Arsa menggeleng. Wahda mendengus kecewa. 

"Sepertinya dia juga mempunyai masa lalu yang buruk," tebak Wahda.


****

Bagus memerhatikan panggilan tanpa nama di ponselnya. Ia mengangkat dengan mala, tatapannya kembali menekuri dokumen di layar desktop. 

"Pak Bagus, saya Andi."

"Andi … di," eja Bagus. 

"Sekomplek dengan Bapak."

"Oh iya ya, ada apa, Pak?" tanya Bagus. Kenyataannya ia masih belum ingat yang mana Andi. 

"Begini tadi saya lihat banner di depan rumah Bapak. Rumahnya mau dijual berapa, Pak?"

"Apa?!" Bagus tersentak.


****


Kening Wahda mengernyit begitu melihat nama yang tertera di layar ponsel. Ia menjawab panggilan itu dengan menghidupkan speaker. 

“Ya, Hallo,” ucapnya sambil menaruh es krim warna pink dengan scoop ke dalam mangkuk kecil. 

“Wahda, kamu di mana?” tanya orang di seberang. 

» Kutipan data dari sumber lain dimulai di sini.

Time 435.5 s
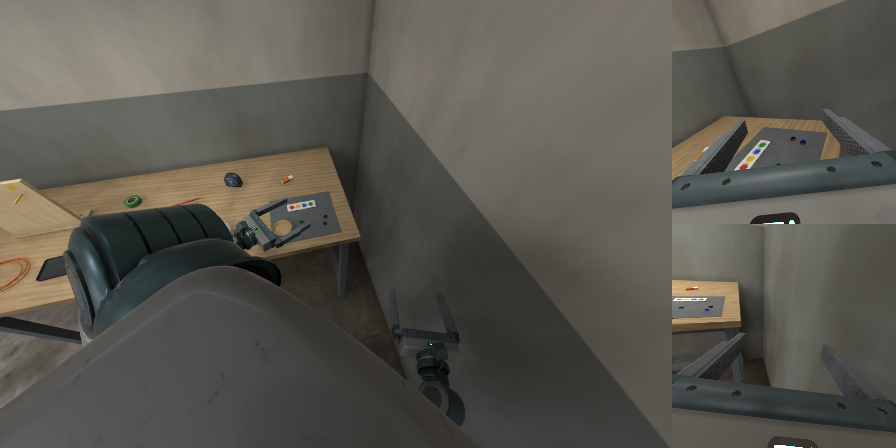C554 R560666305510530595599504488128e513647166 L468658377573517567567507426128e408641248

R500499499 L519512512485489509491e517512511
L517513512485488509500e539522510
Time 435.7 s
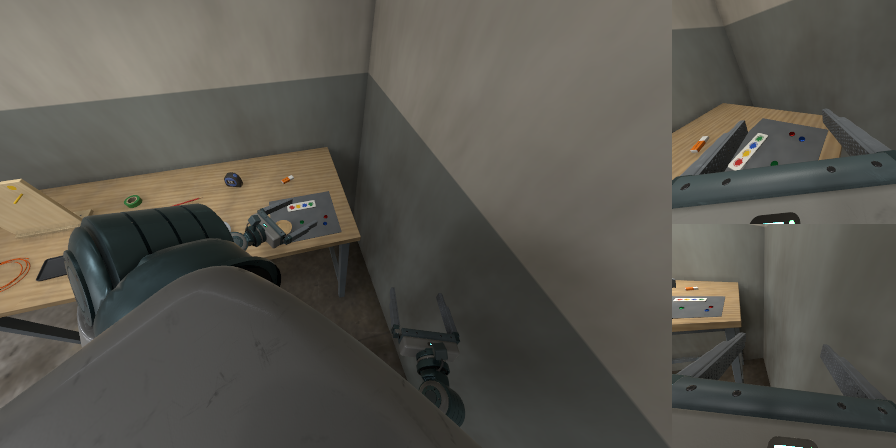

“Aku? Aku di kafe Teratai,” sahut Wahda. Ia kembali mengambil es krim warna putih di wadah yang lain, setelah itu ia menambah dengan hijau.

“Aku akan ke sana.”

“Kamu tahu tempatnya?” 

“Kamu share saja lokasinya.”

***

Tak butuh waktu lama, Bagus sudah ada di halaman kafe. Wahda langsung keluar dari dapur begitu mengenali bunyi mobil yang dikendarai Bagus. 

“Mengapa kamu lakukan itu?” berondong Bagus begitu memasuki kafe. Seorang pelanggan yang berkutat dengan desktop di ruang ujung jadi mengalihkan perhatian pada mereka. 

Wahda mengerutkan kening. 

“Rumah kenapa mau dijual tanpa dibicarakan dulu denganku?!” tegas Bagus.

“Ooh ….” Wahda mempersilakan duduk dengan isyarat tangan. “Kalau begitu kita bicarakan saja sekarang. Rumah itu milik kita, sekarang sudah pisah, jadi rumah itu harus kita bagi dong!”

Bagus menggeleng. “Tidak. Aku tidak ingin berpisah denganmu. Oke sekarang kita telah cerai, tapi aku akan berusaha memperjuangkanmu.”

Wahda tersenyum sinis. “Memperjuangkan? Kau ingin memperjuangkanku?”

Bagus mengangguk. 

Mendadak perutnya terasa mual. “Kau ingin memperjuangkanku, di saat yang sama kamu sedang main-main dengan Angel. Jahat sekali kamu, Gus.”

“Bermain dengan Angel? Aku tidak mengerti maksudmu.”

“Jangan mendadak lupa. Kamu membuatku perutku jadi mual. Kamu mau bermain dengan siapa saja, aku tak peduli. Tapi jangan bawa dia ke rumahku!”